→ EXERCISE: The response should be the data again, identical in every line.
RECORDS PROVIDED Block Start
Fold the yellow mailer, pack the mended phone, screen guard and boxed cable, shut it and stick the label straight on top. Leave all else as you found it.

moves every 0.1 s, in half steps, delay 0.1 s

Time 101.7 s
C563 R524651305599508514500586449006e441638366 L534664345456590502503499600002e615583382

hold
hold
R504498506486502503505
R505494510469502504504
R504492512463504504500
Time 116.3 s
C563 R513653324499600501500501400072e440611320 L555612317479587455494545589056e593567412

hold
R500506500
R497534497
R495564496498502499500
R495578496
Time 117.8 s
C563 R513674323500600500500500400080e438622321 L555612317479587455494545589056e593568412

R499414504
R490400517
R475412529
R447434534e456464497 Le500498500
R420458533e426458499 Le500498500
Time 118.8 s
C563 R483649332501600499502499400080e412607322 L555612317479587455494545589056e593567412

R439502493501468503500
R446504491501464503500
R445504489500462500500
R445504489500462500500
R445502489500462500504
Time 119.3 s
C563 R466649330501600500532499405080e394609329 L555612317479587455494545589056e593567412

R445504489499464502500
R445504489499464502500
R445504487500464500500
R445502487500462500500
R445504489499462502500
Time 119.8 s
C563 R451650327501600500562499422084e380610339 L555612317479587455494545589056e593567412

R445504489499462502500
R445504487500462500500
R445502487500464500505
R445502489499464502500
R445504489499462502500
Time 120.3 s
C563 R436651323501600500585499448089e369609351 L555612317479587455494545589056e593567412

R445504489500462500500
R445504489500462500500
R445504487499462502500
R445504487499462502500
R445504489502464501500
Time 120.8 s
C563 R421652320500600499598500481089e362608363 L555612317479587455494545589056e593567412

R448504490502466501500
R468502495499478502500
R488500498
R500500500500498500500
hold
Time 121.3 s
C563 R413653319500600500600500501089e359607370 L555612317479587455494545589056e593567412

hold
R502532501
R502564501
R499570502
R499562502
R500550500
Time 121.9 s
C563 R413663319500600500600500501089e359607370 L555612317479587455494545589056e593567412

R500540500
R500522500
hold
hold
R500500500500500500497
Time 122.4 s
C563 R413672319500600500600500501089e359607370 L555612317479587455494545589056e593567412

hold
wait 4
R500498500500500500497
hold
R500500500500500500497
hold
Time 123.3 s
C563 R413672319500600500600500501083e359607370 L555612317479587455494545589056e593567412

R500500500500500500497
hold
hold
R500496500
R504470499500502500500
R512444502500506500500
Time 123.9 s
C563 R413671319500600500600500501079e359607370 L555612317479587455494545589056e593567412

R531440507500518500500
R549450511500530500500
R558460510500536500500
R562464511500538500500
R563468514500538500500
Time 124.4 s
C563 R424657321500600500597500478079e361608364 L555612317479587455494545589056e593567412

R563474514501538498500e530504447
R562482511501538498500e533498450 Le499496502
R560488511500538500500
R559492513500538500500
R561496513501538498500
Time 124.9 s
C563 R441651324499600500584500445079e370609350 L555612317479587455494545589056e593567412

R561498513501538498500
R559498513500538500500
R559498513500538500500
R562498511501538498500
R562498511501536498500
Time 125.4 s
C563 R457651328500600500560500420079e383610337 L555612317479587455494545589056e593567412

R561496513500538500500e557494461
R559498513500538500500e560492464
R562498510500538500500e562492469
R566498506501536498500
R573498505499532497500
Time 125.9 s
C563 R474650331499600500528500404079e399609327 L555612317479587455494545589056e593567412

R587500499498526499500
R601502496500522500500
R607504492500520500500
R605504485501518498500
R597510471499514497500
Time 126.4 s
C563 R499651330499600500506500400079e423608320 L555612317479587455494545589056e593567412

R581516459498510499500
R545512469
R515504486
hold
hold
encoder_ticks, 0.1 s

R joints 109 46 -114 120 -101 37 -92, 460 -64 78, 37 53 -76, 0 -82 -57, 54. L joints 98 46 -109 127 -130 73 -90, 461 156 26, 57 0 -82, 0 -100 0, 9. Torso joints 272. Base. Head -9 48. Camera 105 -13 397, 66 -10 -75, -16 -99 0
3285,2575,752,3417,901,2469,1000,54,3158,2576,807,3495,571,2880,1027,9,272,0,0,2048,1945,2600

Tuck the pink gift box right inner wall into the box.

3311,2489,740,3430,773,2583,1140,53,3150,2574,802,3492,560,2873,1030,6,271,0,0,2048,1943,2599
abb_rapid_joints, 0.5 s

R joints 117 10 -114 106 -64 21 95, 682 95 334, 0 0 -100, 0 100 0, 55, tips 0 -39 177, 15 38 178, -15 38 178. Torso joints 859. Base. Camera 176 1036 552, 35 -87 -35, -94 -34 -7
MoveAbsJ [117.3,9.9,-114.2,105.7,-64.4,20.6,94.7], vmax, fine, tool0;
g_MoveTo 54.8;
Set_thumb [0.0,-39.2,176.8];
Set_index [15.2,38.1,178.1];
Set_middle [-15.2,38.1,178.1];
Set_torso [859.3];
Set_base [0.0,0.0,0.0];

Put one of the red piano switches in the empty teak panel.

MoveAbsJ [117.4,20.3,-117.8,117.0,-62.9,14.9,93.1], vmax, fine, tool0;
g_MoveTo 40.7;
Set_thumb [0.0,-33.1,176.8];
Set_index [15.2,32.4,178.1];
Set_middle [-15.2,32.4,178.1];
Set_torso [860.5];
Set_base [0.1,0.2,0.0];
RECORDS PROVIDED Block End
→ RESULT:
Fold the yellow mailer, pack the mended phone, screen guard and boxed cable, shut it and stick the label straight on top. Leave all else as you found it.

moves every 0.1 s, in half steps, delay 0.1 s

Time 101.7 s
C563 R524651305599508514500586449006e441638366 L534664345456590502503499600002e615583382

hold
hold
R504498506486502503505
R505494510469502504504
R504492512463504504500
Time 116.3 s
C563 R513653324499600501500501400072e440611320 L555612317479587455494545589056e593567412

hold
R500506500
R497534497
R495564496498502499500
R495578496
Time 117.8 s
C563 R513674323500600500500500400080e438622321 L555612317479587455494545589056e593568412

R499414504
R490400517
R475412529
R447434534e456464497 Le500498500
R420458533e426458499 Le500498500
Time 118.8 s
C563 R483649332501600499502499400080e412607322 L555612317479587455494545589056e593567412

R439502493501468503500
R446504491501464503500
R445504489500462500500
R445504489500462500500
R445502489500462500504
Time 119.3 s
C563 R466649330501600500532499405080e394609329 L555612317479587455494545589056e593567412

R445504489499464502500
R445504489499464502500
R445504487500464500500
R445502487500462500500
R445504489499462502500
Time 119.8 s
C563 R451650327501600500562499422084e380610339 L555612317479587455494545589056e593567412

R445504489499462502500
R445504487500462500500
R445502487500464500505
R445502489499464502500
R445504489499462502500
Time 120.3 s
C563 R436651323501600500585499448089e369609351 L555612317479587455494545589056e593567412

R445504489500462500500
R445504489500462500500
R445504487499462502500
R445504487499462502500
R445504489502464501500
Time 120.8 s
C563 R421652320500600499598500481089e362608363 L555612317479587455494545589056e593567412

R448504490502466501500
R468502495499478502500
R488500498
R500500500500498500500
hold
Time 121.3 s
C563 R413653319500600500600500501089e359607370 L555612317479587455494545589056e593567412

hold
R502532501
R502564501
R499570502
R499562502
R500550500
Time 121.9 s
C563 R413663319500600500600500501089e359607370 L555612317479587455494545589056e593567412

R500540500
R500522500
hold
hold
R500500500500500500497
Time 122.4 s
C563 R413672319500600500600500501089e359607370 L555612317479587455494545589056e593567412

hold
wait 4
R500498500500500500497
hold
R500500500500500500497
hold
Time 123.3 s
C563 R413672319500600500600500501083e359607370 L555612317479587455494545589056e593567412

R500500500500500500497
hold
hold
R500496500
R504470499500502500500
R512444502500506500500
Time 123.9 s
C563 R413671319500600500600500501079e359607370 L555612317479587455494545589056e593567412

R531440507500518500500
R549450511500530500500
R558460510500536500500
R562464511500538500500
R563468514500538500500
Time 124.4 s
C563 R424657321500600500597500478079e361608364 L555612317479587455494545589056e593567412

R563474514501538498500e530504447
R562482511501538498500e533498450 Le499496502
R560488511500538500500
R559492513500538500500
R561496513501538498500
Time 124.9 s
C563 R441651324499600500584500445079e370609350 L555612317479587455494545589056e593567412

R561498513501538498500
R559498513500538500500
R559498513500538500500
R562498511501538498500
R562498511501536498500
Time 125.4 s
C563 R457651328500600500560500420079e383610337 L555612317479587455494545589056e593567412

R561496513500538500500e557494461
R559498513500538500500e560492464
R562498510500538500500e562492469
R566498506501536498500
R573498505499532497500
Time 125.9 s
C563 R474650331499600500528500404079e399609327 L555612317479587455494545589056e593567412

R587500499498526499500
R601502496500522500500
R607504492500520500500
R605504485501518498500
R597510471499514497500
Time 126.4 s
C563 R499651330499600500506500400079e423608320 L555612317479587455494545589056e593567412

R581516459498510499500
R545512469
R515504486
hold
hold
encoder_ticks, 0.1 s

R joints 109 46 -114 120 -101 37 -92, 460 -64 78, 37 53 -76, 0 -82 -57, 54. L joints 98 46 -109 127 -130 73 -90, 461 156 26, 57 0 -82, 0 -100 0, 9. Torso joints 272. Base. Head -9 48. Camera 105 -13 397, 66 -10 -75, -16 -99 0
3285,2575,752,3417,901,2469,1000,54,3158,2576,807,3495,571,2880,1027,9,272,0,0,2048,1945,2600

Tuck the pink gift box right inner wall into the box.

3311,2489,740,3430,773,2583,1140,53,3150,2574,802,3492,560,2873,1030,6,271,0,0,2048,1943,2599
abb_rapid_joints, 0.5 s

R joints 117 10 -114 106 -64 21 95, 682 95 334, 0 0 -100, 0 100 0, 55, tips 0 -39 177, 15 38 178, -15 38 178. Torso joints 859. Base. Camera 176 1036 552, 35 -87 -35, -94 -34 -7
MoveAbsJ [117.3,9.9,-114.2,105.7,-64.4,20.6,94.7], vmax, fine, tool0;
g_MoveTo 54.8;
Set_thumb [0.0,-39.2,176.8];
Set_index [15.2,38.1,178.1];
Set_middle [-15.2,38.1,178.1];
Set_torso [859.3];
Set_base [0.0,0.0,0.0];

Put one of the red piano switches in the empty teak panel.

MoveAbsJ [117.4,20.3,-117.8,117.0,-62.9,14.9,93.1], vmax, fine, tool0;
g_MoveTo 40.7;
Set_thumb [0.0,-33.1,176.8];
Set_index [15.2,32.4,178.1];
Set_middle [-15.2,32.4,178.1];
Set_torso [860.5];
Set_base [0.1,0.2,0.0];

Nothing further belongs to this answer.